Probabilmente si è esagerato nell’inventare nuove definizioni per inquadrare correttamente band come quella in esame, per cui, a parere dello scrivente, progressive death metal basta e avanza. Anche perché, davvero, i Felgrave si spingono oltre i confini conosciuti del metal estremo per viaggiare in un microcosmo dove tutto è possibile, dove tutto vale.

Il che è pericoloso, giacché si rischia di perdere la rotta maestra, cioè le coordinate artistiche, e di disperdersi pertanto in una forma musicale in cui regna indisturbato il caos. Non a caso, a un primo assaggio, “Otherlike Darknesses” pare essere un full-length pieno zeppo di note senza capo né coda, confluenti in un inestricabile marasma sonoro.

Questa sensazione primigenia pare essere appoggiata dai brani, solo tre ma lunghi anche quasi venti minuti, nei quali gli elementi evoluzionistici sono centrati, soprattutto, nel creare qualcosa che al suo interno contenga degli episodi dissimili fra loro, un po’ come una canzone nella canzone. Il che può certamente disorientare benché il songwriting appaia sensato e cosciente di proporre musica complicata sì ma che abbia comunque un senso compiuto.

In ogni caso, i Felgrave pestano duro, regalando istanti di pura allucinazione grazie a una mostruosa spinta da parte dei blast-beats, accompagnata dalle divagazioni cacofoniche della chitarra solista (“Pale Flowers Under an Empty Sky“). La potenza del sound, in occasioni delle parti più spinte, è in certi momenti spaventosa. Un muraglione di suono invalicabile, massiccio, enorme, che descrive sulle sue pareti la natura di un mood cupo, oscuro, a tratti pure tenebroso (“Otherlike Darknesses“).

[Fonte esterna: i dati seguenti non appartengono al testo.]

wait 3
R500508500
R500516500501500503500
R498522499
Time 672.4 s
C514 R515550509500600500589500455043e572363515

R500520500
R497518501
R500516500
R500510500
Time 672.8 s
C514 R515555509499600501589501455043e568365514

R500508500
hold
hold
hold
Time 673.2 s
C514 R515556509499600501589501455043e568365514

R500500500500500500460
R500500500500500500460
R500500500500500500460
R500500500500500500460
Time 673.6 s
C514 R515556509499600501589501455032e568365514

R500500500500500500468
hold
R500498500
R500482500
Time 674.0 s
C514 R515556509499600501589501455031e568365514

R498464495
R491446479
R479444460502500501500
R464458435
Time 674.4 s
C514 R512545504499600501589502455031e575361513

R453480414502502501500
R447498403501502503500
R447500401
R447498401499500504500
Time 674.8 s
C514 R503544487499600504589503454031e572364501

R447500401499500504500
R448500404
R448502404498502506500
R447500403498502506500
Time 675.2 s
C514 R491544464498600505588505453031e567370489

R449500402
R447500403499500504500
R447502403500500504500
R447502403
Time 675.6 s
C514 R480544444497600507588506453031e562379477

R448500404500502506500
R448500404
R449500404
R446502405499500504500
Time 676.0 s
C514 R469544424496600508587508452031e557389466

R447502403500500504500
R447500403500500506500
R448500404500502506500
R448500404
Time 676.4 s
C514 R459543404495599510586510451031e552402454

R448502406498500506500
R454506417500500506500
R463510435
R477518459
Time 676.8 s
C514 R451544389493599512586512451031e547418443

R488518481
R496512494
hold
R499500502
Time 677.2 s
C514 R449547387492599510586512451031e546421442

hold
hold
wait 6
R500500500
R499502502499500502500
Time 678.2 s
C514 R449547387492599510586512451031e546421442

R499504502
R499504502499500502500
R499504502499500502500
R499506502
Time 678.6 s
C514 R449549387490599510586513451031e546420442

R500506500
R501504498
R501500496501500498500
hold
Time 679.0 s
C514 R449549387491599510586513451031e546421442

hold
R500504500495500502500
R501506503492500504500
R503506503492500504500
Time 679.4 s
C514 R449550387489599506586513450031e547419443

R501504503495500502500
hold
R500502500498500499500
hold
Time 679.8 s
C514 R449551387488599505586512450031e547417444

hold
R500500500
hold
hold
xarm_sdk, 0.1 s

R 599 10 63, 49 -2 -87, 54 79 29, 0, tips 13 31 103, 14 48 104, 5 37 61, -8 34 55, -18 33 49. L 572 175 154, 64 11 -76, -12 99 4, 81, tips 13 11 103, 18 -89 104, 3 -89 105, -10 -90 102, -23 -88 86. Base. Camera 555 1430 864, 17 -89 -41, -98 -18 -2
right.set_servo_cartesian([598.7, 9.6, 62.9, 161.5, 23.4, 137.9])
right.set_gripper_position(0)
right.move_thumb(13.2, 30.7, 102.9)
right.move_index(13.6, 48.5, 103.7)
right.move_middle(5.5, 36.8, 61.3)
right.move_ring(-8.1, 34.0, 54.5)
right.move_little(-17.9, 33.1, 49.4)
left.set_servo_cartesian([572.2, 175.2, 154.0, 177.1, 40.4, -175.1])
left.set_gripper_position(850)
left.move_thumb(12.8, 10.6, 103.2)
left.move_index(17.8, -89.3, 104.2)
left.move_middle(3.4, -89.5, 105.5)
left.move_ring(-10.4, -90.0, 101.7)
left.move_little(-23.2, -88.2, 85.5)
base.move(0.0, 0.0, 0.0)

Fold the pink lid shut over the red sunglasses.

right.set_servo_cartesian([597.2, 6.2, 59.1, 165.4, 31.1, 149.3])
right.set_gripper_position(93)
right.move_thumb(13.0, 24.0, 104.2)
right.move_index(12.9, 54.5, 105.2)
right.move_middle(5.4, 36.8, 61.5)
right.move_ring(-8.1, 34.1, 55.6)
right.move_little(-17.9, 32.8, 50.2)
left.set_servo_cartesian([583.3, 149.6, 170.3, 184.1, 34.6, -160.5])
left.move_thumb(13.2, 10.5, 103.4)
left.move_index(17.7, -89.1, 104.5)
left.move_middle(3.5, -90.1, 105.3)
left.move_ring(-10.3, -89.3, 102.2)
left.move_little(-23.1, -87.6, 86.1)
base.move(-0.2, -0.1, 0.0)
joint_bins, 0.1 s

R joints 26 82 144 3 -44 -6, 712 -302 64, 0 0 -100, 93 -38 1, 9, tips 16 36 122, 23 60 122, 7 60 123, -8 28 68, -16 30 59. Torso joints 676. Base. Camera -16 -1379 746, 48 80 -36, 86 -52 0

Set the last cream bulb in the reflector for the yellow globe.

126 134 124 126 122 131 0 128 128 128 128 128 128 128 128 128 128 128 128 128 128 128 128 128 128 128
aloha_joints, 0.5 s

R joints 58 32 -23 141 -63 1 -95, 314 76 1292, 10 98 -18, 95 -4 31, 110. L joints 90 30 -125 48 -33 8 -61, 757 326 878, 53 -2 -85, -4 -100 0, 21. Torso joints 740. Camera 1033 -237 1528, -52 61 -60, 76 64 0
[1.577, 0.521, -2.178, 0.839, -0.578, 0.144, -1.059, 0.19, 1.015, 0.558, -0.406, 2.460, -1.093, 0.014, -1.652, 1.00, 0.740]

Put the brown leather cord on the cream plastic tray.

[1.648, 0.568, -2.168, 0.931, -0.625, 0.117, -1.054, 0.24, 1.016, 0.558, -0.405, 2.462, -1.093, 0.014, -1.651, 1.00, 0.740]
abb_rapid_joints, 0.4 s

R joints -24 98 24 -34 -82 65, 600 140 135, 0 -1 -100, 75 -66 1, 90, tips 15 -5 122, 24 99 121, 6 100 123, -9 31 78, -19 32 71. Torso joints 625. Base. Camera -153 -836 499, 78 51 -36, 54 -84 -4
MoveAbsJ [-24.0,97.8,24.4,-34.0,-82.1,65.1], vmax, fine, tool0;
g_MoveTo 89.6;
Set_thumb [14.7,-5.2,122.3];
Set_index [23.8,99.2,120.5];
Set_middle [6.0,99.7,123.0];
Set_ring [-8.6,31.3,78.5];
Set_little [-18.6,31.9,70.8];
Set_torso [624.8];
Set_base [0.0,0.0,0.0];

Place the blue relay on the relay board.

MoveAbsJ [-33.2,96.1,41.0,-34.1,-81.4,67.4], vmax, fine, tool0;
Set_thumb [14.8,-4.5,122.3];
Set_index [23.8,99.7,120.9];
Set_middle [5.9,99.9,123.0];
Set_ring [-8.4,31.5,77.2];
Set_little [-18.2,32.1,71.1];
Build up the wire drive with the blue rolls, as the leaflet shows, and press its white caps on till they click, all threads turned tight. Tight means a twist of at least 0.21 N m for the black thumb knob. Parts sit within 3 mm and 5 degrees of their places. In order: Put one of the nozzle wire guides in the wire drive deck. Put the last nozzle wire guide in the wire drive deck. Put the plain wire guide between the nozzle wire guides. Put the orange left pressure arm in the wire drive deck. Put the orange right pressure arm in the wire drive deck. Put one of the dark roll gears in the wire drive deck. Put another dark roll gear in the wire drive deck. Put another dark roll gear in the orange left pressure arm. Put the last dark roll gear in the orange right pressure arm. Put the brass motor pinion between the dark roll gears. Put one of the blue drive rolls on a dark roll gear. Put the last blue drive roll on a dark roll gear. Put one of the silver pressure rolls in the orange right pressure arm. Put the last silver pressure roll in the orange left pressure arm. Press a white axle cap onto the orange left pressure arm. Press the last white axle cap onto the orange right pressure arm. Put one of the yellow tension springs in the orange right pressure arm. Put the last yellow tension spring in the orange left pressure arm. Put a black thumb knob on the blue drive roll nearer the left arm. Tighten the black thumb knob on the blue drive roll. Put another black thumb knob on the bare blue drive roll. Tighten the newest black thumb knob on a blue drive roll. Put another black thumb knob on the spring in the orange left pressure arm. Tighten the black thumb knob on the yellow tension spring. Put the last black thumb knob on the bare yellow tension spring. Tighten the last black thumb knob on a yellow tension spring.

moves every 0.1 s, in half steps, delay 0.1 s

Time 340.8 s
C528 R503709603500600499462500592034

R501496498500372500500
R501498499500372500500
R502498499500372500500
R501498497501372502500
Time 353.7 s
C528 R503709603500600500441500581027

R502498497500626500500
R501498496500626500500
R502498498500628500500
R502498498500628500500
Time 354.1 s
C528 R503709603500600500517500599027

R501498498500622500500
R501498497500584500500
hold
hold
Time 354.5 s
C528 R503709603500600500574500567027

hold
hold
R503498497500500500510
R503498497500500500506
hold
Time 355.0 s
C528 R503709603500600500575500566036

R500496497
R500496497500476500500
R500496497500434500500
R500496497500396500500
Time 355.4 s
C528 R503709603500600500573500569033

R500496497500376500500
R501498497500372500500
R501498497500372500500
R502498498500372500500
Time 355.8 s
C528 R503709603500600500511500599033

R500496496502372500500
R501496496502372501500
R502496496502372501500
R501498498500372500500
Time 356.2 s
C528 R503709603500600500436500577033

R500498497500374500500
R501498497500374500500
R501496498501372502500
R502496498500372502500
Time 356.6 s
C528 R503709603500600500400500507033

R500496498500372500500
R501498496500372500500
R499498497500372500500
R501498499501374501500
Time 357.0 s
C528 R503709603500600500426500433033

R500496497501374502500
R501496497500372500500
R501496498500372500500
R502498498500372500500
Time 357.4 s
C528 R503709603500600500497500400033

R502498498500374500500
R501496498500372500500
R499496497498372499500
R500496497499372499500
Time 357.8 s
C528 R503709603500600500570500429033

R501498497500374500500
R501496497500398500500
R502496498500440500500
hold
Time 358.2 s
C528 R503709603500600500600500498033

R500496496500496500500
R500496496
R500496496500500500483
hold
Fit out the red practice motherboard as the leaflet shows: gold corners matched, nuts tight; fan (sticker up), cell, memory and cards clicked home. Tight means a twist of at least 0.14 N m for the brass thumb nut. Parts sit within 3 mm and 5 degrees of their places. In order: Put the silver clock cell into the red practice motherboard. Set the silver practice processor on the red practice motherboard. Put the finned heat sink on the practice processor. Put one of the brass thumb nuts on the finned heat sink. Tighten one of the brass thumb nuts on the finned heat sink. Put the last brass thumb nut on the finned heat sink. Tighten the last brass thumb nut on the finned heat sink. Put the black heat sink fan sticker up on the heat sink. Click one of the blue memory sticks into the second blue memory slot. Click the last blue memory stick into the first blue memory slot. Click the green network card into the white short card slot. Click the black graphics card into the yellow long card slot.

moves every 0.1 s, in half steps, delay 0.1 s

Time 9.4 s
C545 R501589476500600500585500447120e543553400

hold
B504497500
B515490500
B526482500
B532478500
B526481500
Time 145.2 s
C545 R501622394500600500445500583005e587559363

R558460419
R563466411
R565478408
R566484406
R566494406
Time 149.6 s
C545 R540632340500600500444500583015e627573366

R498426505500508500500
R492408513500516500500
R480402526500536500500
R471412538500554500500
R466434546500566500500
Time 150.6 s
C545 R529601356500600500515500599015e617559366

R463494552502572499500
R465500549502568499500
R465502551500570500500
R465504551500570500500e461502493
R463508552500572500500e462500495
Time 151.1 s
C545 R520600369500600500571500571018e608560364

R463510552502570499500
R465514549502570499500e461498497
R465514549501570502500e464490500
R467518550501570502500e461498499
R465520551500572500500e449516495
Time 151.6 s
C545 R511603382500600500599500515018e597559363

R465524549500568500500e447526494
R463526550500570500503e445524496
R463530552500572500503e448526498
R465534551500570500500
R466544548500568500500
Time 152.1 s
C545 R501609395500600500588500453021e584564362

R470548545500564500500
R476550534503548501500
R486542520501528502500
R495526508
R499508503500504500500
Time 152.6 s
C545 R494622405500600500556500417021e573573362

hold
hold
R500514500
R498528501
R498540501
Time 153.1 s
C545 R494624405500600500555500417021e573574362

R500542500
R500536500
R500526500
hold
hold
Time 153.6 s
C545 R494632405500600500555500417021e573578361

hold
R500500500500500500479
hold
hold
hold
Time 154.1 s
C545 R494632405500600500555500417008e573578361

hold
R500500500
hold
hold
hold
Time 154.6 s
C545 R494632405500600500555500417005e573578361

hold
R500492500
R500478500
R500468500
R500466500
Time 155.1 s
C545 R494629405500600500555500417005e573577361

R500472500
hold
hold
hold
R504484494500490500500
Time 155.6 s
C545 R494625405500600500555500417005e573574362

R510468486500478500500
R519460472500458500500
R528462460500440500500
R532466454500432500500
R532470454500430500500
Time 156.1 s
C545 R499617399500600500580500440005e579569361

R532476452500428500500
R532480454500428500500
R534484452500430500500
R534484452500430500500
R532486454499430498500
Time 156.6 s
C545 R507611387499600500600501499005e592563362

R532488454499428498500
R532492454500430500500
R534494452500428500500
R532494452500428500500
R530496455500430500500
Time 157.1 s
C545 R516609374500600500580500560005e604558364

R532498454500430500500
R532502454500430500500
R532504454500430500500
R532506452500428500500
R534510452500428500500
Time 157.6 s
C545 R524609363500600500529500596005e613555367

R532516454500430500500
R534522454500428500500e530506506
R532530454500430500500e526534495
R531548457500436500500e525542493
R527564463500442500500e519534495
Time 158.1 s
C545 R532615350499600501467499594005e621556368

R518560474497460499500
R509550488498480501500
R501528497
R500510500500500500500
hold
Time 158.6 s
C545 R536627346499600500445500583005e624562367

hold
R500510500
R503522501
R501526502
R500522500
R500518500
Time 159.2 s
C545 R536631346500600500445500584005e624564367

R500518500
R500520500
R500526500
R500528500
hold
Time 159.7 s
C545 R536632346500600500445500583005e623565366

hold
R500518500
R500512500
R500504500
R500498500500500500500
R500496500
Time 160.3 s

A questo punto è necessario porre l’accento su una circostanza importante. Ascoltando il lavoro, si percepisce senz’altro la bravura di un gruppo i cui componenti sono dotati di un alto tasso di tecnica. Questo però non corrisponde la vero, dato che si è di fronte a una one-man band (sic!) a nome di M. L. Jupe, che si occupa di tutto, voce compresa. Il che, sempre a parere di chi scrive, determina un valore aggiunto all’opera in virtù del fatto che il Nostro riesca a produrre musica come una formazione di cinque elementi, componendo peraltro in modo lambiccato (“Winds Batter My Keep“).

Alla fine non si può che essere stupiti dal talento del ridetto M. L. Jupe, capace di creare un’opera immensa nei contenuti musicali, dotata di un’atmosfera notevole ma forse troppo ardua da digerire, anche per i fan dell’oltranzismo sonoro, a causa di approccio eminentemente eclettico alla questione.

Otherlike Darknesses” o si ama o si odia. Vie di mezzo non ce ne sono.